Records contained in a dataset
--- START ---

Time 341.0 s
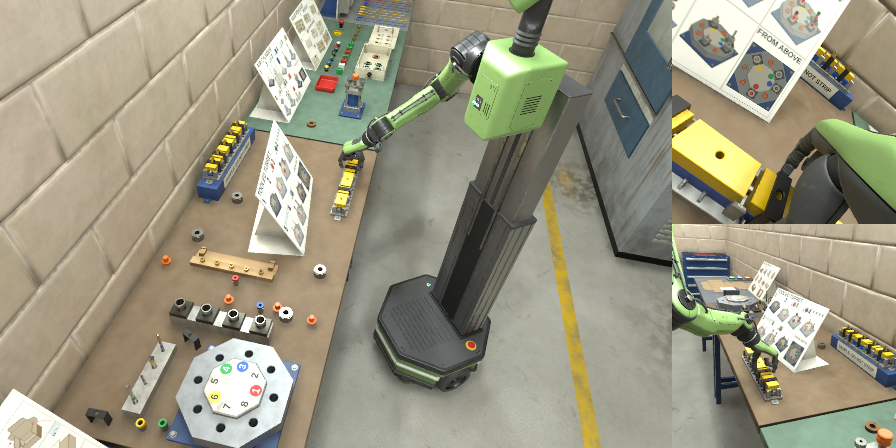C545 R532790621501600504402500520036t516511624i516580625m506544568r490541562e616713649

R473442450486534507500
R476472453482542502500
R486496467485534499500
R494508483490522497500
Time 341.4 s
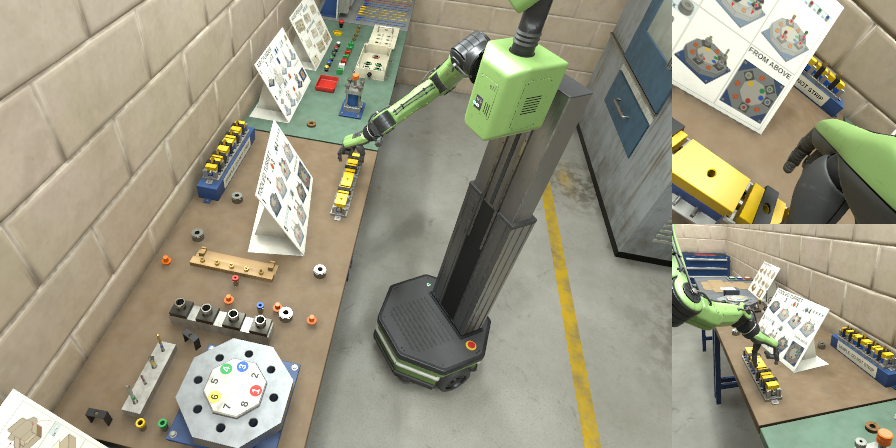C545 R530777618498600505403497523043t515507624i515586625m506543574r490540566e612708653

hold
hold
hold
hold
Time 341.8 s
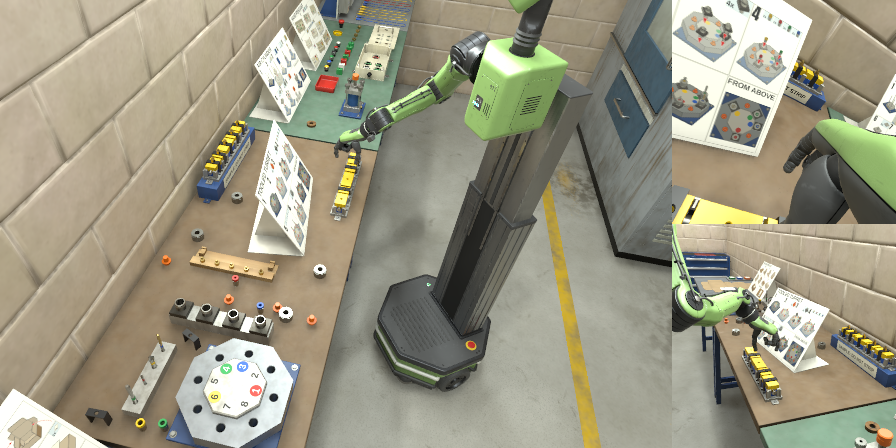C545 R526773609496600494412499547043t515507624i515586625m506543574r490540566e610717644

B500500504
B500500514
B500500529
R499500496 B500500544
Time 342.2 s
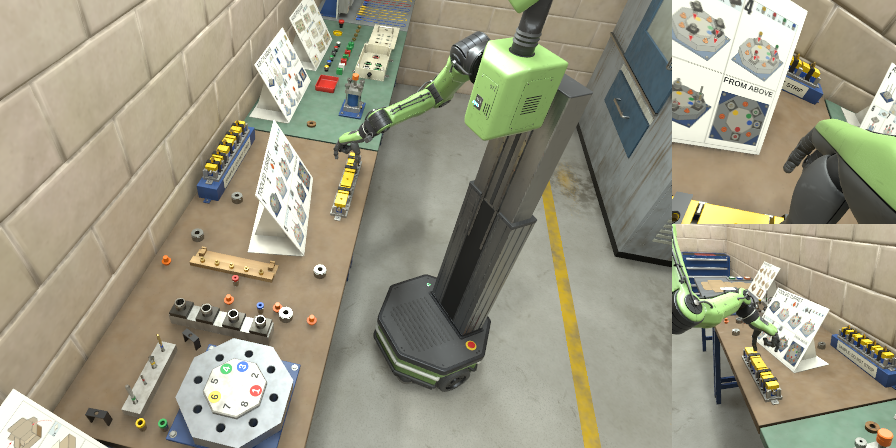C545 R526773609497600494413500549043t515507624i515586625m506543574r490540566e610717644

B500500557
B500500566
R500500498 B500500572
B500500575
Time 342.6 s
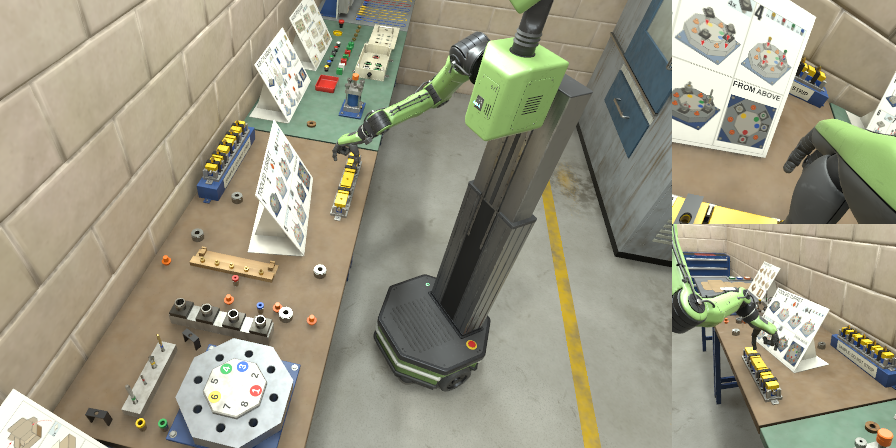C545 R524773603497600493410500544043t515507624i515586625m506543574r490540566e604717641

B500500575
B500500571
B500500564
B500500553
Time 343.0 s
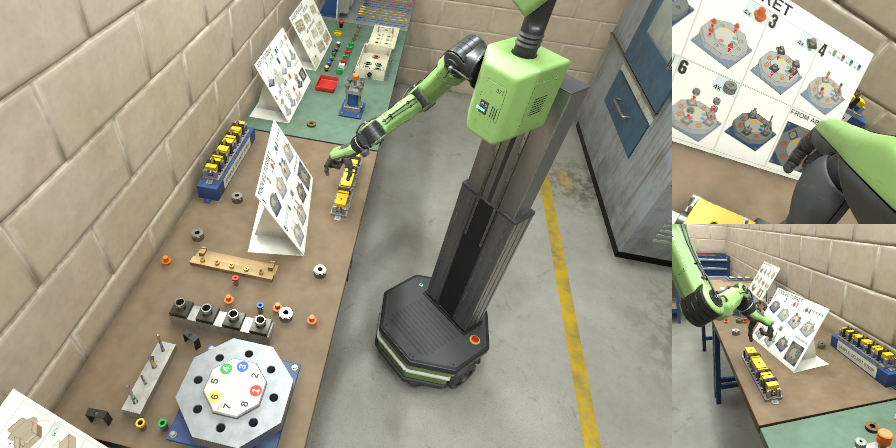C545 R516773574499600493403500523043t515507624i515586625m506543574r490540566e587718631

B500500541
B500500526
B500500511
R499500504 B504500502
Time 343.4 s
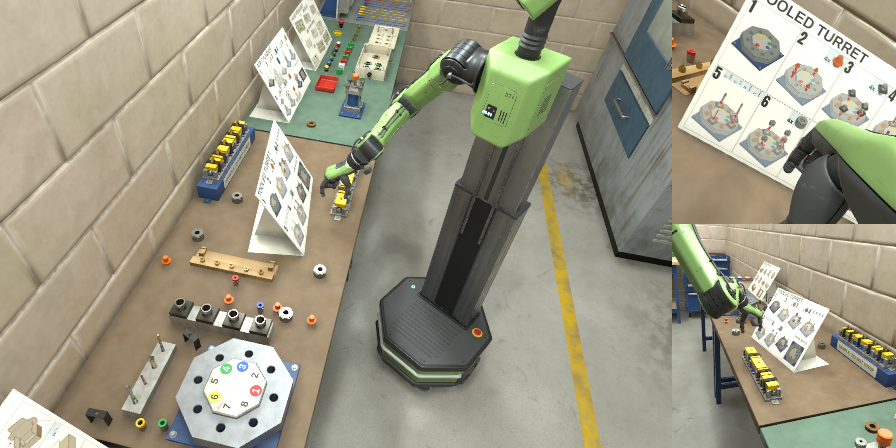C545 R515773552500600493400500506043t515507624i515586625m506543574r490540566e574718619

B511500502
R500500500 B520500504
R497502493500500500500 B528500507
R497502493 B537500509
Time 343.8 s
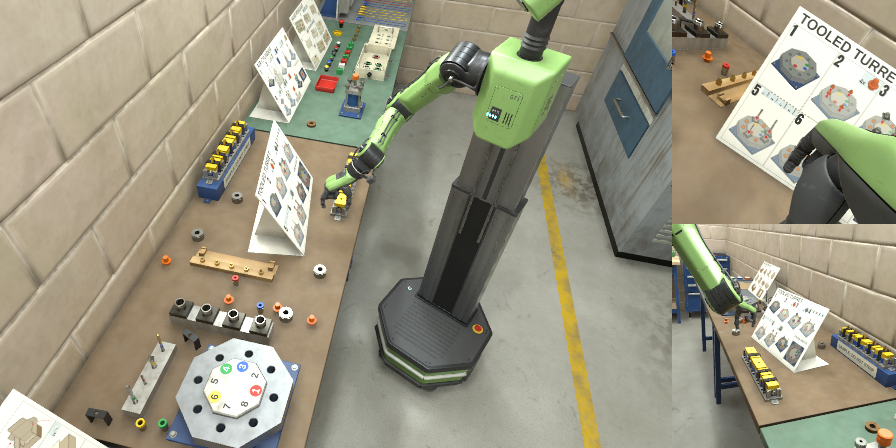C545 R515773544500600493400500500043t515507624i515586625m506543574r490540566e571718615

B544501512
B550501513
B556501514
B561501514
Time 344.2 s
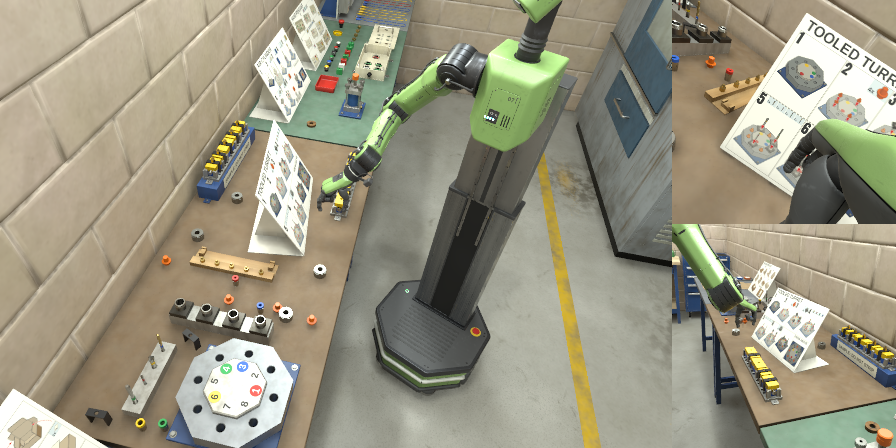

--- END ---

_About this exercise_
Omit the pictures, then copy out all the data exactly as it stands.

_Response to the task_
Time 341.0 s
C545 R532790621501600504402500520036t516511624i516580625m506544568r490541562e616713649

R473442450486534507500
R476472453482542502500
R486496467485534499500
R494508483490522497500
Time 341.4 s
C545 R530777618498600505403497523043t515507624i515586625m506543574r490540566e612708653

hold
hold
hold
hold
Time 341.8 s
C545 R526773609496600494412499547043t515507624i515586625m506543574r490540566e610717644

B500500504
B500500514
B500500529
R499500496 B500500544
Time 342.2 s
C545 R526773609497600494413500549043t515507624i515586625m506543574r490540566e610717644

B500500557
B500500566
R500500498 B500500572
B500500575
Time 342.6 s
C545 R524773603497600493410500544043t515507624i515586625m506543574r490540566e604717641

B500500575
B500500571
B500500564
B500500553
Time 343.0 s
C545 R516773574499600493403500523043t515507624i515586625m506543574r490540566e587718631

B500500541
B500500526
B500500511
R499500504 B504500502
Time 343.4 s
C545 R515773552500600493400500506043t515507624i515586625m506543574r490540566e574718619

B511500502
R500500500 B520500504
R497502493500500500500 B528500507
R497502493 B537500509
Time 343.8 s
C545 R515773544500600493400500500043t515507624i515586625m506543574r490540566e571718615

B544501512
B550501513
B556501514
B561501514
Time 344.2 s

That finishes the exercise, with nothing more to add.